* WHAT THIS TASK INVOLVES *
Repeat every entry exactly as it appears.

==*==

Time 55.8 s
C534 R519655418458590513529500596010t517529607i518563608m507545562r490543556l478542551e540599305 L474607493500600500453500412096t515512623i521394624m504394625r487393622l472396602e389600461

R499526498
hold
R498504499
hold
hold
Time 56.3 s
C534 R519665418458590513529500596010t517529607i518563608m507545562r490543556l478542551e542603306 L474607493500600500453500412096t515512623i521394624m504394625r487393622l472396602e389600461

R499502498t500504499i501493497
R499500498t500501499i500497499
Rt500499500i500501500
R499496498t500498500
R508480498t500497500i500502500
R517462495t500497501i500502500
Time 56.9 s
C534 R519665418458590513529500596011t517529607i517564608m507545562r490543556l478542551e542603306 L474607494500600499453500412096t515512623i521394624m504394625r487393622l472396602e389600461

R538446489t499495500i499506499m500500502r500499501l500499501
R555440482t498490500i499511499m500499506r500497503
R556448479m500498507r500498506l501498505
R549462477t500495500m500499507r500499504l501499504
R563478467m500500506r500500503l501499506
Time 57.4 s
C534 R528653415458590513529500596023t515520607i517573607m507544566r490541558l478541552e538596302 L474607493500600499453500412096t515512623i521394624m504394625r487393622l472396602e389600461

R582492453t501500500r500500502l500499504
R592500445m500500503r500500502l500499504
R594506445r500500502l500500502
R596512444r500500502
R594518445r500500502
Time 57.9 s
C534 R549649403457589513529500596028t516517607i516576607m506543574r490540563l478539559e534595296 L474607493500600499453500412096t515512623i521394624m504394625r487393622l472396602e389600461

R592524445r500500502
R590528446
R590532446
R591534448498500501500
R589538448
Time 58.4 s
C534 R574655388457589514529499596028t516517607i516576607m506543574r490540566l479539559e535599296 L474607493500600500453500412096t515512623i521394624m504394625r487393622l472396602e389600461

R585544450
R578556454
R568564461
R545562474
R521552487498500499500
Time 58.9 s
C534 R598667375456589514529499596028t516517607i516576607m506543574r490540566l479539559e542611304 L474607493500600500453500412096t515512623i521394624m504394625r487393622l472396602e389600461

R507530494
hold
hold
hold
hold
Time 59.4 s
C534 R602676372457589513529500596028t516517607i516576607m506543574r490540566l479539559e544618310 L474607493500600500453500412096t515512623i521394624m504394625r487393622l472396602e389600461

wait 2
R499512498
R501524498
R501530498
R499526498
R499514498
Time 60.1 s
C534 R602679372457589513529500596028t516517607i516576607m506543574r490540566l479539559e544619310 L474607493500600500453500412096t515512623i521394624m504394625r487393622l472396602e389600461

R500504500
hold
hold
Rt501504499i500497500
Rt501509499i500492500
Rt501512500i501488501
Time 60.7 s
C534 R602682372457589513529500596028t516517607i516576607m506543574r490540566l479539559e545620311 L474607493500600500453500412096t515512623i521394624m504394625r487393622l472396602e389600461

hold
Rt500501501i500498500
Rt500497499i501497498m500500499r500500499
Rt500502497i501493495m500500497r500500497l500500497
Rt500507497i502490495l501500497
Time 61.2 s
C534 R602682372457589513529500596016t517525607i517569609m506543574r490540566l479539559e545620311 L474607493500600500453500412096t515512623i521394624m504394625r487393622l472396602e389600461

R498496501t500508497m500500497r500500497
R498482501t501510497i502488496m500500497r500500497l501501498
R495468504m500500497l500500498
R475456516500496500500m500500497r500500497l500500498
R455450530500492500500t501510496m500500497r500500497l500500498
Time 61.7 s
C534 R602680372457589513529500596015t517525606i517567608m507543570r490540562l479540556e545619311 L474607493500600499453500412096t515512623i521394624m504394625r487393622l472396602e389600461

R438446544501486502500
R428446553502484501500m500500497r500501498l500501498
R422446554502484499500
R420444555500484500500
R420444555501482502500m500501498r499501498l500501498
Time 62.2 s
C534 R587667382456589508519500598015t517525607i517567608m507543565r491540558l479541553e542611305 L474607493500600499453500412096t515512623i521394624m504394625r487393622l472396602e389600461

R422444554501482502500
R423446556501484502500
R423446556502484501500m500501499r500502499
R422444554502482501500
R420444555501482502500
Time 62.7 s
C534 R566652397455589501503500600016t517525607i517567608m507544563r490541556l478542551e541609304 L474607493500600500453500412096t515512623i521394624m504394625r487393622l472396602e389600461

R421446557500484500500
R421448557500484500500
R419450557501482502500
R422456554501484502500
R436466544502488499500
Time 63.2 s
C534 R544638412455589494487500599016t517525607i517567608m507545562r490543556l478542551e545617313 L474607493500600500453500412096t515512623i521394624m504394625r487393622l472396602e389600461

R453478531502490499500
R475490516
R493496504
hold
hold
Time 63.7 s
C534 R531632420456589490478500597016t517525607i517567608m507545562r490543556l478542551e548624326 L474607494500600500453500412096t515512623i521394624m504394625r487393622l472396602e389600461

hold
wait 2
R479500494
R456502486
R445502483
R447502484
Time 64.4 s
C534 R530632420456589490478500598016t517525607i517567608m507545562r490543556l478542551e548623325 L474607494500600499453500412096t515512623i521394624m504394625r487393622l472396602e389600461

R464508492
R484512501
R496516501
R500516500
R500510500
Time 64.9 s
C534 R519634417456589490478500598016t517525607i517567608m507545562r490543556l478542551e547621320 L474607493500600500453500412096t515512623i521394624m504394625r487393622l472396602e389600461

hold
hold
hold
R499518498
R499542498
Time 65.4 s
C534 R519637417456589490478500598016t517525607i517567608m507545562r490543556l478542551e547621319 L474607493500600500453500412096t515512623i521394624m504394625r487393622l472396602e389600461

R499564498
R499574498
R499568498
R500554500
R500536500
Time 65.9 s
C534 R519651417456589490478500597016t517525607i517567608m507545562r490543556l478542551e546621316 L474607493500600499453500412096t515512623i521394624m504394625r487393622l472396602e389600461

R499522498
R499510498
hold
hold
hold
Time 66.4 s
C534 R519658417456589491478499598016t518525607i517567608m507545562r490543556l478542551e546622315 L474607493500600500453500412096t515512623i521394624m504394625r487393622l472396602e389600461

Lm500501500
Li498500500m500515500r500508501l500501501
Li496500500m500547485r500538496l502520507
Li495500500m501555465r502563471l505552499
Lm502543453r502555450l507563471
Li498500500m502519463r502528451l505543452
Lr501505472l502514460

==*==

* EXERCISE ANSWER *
Time 55.8 s
C534 R519655418458590513529500596010t517529607i518563608m507545562r490543556l478542551e540599305 L474607493500600500453500412096t515512623i521394624m504394625r487393622l472396602e389600461

R499526498
hold
R498504499
hold
hold
Time 56.3 s
C534 R519665418458590513529500596010t517529607i518563608m507545562r490543556l478542551e542603306 L474607493500600500453500412096t515512623i521394624m504394625r487393622l472396602e389600461

R499502498t500504499i501493497
R499500498t500501499i500497499
Rt500499500i500501500
R499496498t500498500
R508480498t500497500i500502500
R517462495t500497501i500502500
Time 56.9 s
C534 R519665418458590513529500596011t517529607i517564608m507545562r490543556l478542551e542603306 L474607494500600499453500412096t515512623i521394624m504394625r487393622l472396602e389600461

R538446489t499495500i499506499m500500502r500499501l500499501
R555440482t498490500i499511499m500499506r500497503
R556448479m500498507r500498506l501498505
R549462477t500495500m500499507r500499504l501499504
R563478467m500500506r500500503l501499506
Time 57.4 s
C534 R528653415458590513529500596023t515520607i517573607m507544566r490541558l478541552e538596302 L474607493500600499453500412096t515512623i521394624m504394625r487393622l472396602e389600461

R582492453t501500500r500500502l500499504
R592500445m500500503r500500502l500499504
R594506445r500500502l500500502
R596512444r500500502
R594518445r500500502
Time 57.9 s
C534 R549649403457589513529500596028t516517607i516576607m506543574r490540563l478539559e534595296 L474607493500600499453500412096t515512623i521394624m504394625r487393622l472396602e389600461

R592524445r500500502
R590528446
R590532446
R591534448498500501500
R589538448
Time 58.4 s
C534 R574655388457589514529499596028t516517607i516576607m506543574r490540566l479539559e535599296 L474607493500600500453500412096t515512623i521394624m504394625r487393622l472396602e389600461

R585544450
R578556454
R568564461
R545562474
R521552487498500499500
Time 58.9 s
C534 R598667375456589514529499596028t516517607i516576607m506543574r490540566l479539559e542611304 L474607493500600500453500412096t515512623i521394624m504394625r487393622l472396602e389600461

R507530494
hold
hold
hold
hold
Time 59.4 s
C534 R602676372457589513529500596028t516517607i516576607m506543574r490540566l479539559e544618310 L474607493500600500453500412096t515512623i521394624m504394625r487393622l472396602e389600461

wait 2
R499512498
R501524498
R501530498
R499526498
R499514498
Time 60.1 s
C534 R602679372457589513529500596028t516517607i516576607m506543574r490540566l479539559e544619310 L474607493500600500453500412096t515512623i521394624m504394625r487393622l472396602e389600461

R500504500
hold
hold
Rt501504499i500497500
Rt501509499i500492500
Rt501512500i501488501
Time 60.7 s
C534 R602682372457589513529500596028t516517607i516576607m506543574r490540566l479539559e545620311 L474607493500600500453500412096t515512623i521394624m504394625r487393622l472396602e389600461

hold
Rt500501501i500498500
Rt500497499i501497498m500500499r500500499
Rt500502497i501493495m500500497r500500497l500500497
Rt500507497i502490495l501500497
Time 61.2 s
C534 R602682372457589513529500596016t517525607i517569609m506543574r490540566l479539559e545620311 L474607493500600500453500412096t515512623i521394624m504394625r487393622l472396602e389600461

R498496501t500508497m500500497r500500497
R498482501t501510497i502488496m500500497r500500497l501501498
R495468504m500500497l500500498
R475456516500496500500m500500497r500500497l500500498
R455450530500492500500t501510496m500500497r500500497l500500498
Time 61.7 s
C534 R602680372457589513529500596015t517525606i517567608m507543570r490540562l479540556e545619311 L474607493500600499453500412096t515512623i521394624m504394625r487393622l472396602e389600461

R438446544501486502500
R428446553502484501500m500500497r500501498l500501498
R422446554502484499500
R420444555500484500500
R420444555501482502500m500501498r499501498l500501498
Time 62.2 s
C534 R587667382456589508519500598015t517525607i517567608m507543565r491540558l479541553e542611305 L474607493500600499453500412096t515512623i521394624m504394625r487393622l472396602e389600461

R422444554501482502500
R423446556501484502500
R423446556502484501500m500501499r500502499
R422444554502482501500
R420444555501482502500
Time 62.7 s
C534 R566652397455589501503500600016t517525607i517567608m507544563r490541556l478542551e541609304 L474607493500600500453500412096t515512623i521394624m504394625r487393622l472396602e389600461

R421446557500484500500
R421448557500484500500
R419450557501482502500
R422456554501484502500
R436466544502488499500
Time 63.2 s
C534 R544638412455589494487500599016t517525607i517567608m507545562r490543556l478542551e545617313 L474607493500600500453500412096t515512623i521394624m504394625r487393622l472396602e389600461

R453478531502490499500
R475490516
R493496504
hold
hold
Time 63.7 s
C534 R531632420456589490478500597016t517525607i517567608m507545562r490543556l478542551e548624326 L474607494500600500453500412096t515512623i521394624m504394625r487393622l472396602e389600461

hold
wait 2
R479500494
R456502486
R445502483
R447502484
Time 64.4 s
C534 R530632420456589490478500598016t517525607i517567608m507545562r490543556l478542551e548623325 L474607494500600499453500412096t515512623i521394624m504394625r487393622l472396602e389600461

R464508492
R484512501
R496516501
R500516500
R500510500
Time 64.9 s
C534 R519634417456589490478500598016t517525607i517567608m507545562r490543556l478542551e547621320 L474607493500600500453500412096t515512623i521394624m504394625r487393622l472396602e389600461

hold
hold
hold
R499518498
R499542498
Time 65.4 s
C534 R519637417456589490478500598016t517525607i517567608m507545562r490543556l478542551e547621319 L474607493500600500453500412096t515512623i521394624m504394625r487393622l472396602e389600461

R499564498
R499574498
R499568498
R500554500
R500536500
Time 65.9 s
C534 R519651417456589490478500597016t517525607i517567608m507545562r490543556l478542551e546621316 L474607493500600499453500412096t515512623i521394624m504394625r487393622l472396602e389600461

R499522498
R499510498
hold
hold
hold
Time 66.4 s
C534 R519658417456589491478499598016t518525607i517567608m507545562r490543556l478542551e546622315 L474607493500600500453500412096t515512623i521394624m504394625r487393622l472396602e389600461

Lm500501500
Li498500500m500515500r500508501l500501501
Li496500500m500547485r500538496l502520507
Li495500500m501555465r502563471l505552499
Lm502543453r502555450l507563471
Li498500500m502519463r502528451l505543452
Lr501505472l502514460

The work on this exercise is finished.